I believe in the interest of keeping total overhead down, especially DNS
overhead,

There has not been many others as vocal as I have been promoting
optimization and overhead deduction implementation insights.  It won't take
an implementation long to see this.

But you first need to have a sound concept in place before any ideas of
optimization can even apply.   You must look at the total picture first to
see what are the forcing functions, what are all
 the factors that can be disseminated.

From a SysAdmin perspective I can see why you might think it helps - it
doesn't make any sense from a technical implementation perspective.

First you have to ask the question: Does it make logical sense?  It is
possible to have a compliant return path domain with a non-compliant client
domain?

Second, you need to ask who does it address?  The simple fact is that the
majority of the frontal attack will be spam or spoofed is ignored. The LMAP
designs (and MARID) uses an open ended lookup approach with a total
disregard that the majority of the lookups will fail anyway.  It also
ignores another important parameter - RCPT TO:

I mean,  just consider that the need to answer  the above rhetorical
questions could be avoided if the transaction was this:

    IP address in AOL network
    HELO santronics.com
    MAIL FROM :  jqp(_at_)aol(_dot_)com
    RCPT TO:  baduser(_at_)santronics(_dot_)com

For a SYSTEM that checks RCPT TO: first -  no DNS overhead
For a SYSTEM that ignores RCPT TO:

    DMP - 2 or more looks
    SPF  - 1 lookup
    CVS  - 3 lookups

Third, does it require change? how much?

Forth, similarly,  does it promote change? For whom? and to what benefit?

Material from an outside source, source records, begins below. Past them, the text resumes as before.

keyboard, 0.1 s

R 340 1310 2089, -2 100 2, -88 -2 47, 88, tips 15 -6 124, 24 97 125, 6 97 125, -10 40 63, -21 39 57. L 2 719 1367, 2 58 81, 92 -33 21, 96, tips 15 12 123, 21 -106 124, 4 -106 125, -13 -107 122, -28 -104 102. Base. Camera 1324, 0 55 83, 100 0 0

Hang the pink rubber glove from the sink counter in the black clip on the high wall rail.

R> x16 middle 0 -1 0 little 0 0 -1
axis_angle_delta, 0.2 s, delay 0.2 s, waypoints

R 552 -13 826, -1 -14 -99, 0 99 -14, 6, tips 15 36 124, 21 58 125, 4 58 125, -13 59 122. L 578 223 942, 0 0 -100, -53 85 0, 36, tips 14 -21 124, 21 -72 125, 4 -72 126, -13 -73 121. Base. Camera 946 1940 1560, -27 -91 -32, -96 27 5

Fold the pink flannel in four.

Using SUBMITTER adds a high cost to changing software.
Using SUBMITTER requires a high degree of compatibility.

All of which offers no added-weight or trust in the result.  Even the specs
indicates there is a lack of real trust. So why bother?  The cost of
redesign is HIGH and it won't even work well. And why should a spammer
commit resources to support this?  The odds are very high he won't - he
can't (or wont') even fix his broken bulk mail blasters that don't even
handle multiple response lines.

No matter what you will need to introduce a minimum three (3) tier system:

     SENDER
     RECEIVER
     3rd party Reputation system.

or

     SENDER
     RECEIVER
     3rd party Accreditation system.
     3rd party Accreditation Reputation system.

My suggestion is to take a better look at SPF with a HELO and "chain of
trust" perspective.  Get the proof of concept worked out first and fold in
the overhead reduction concepts.

-- 
Hector Santos, Santronics Software, Inc.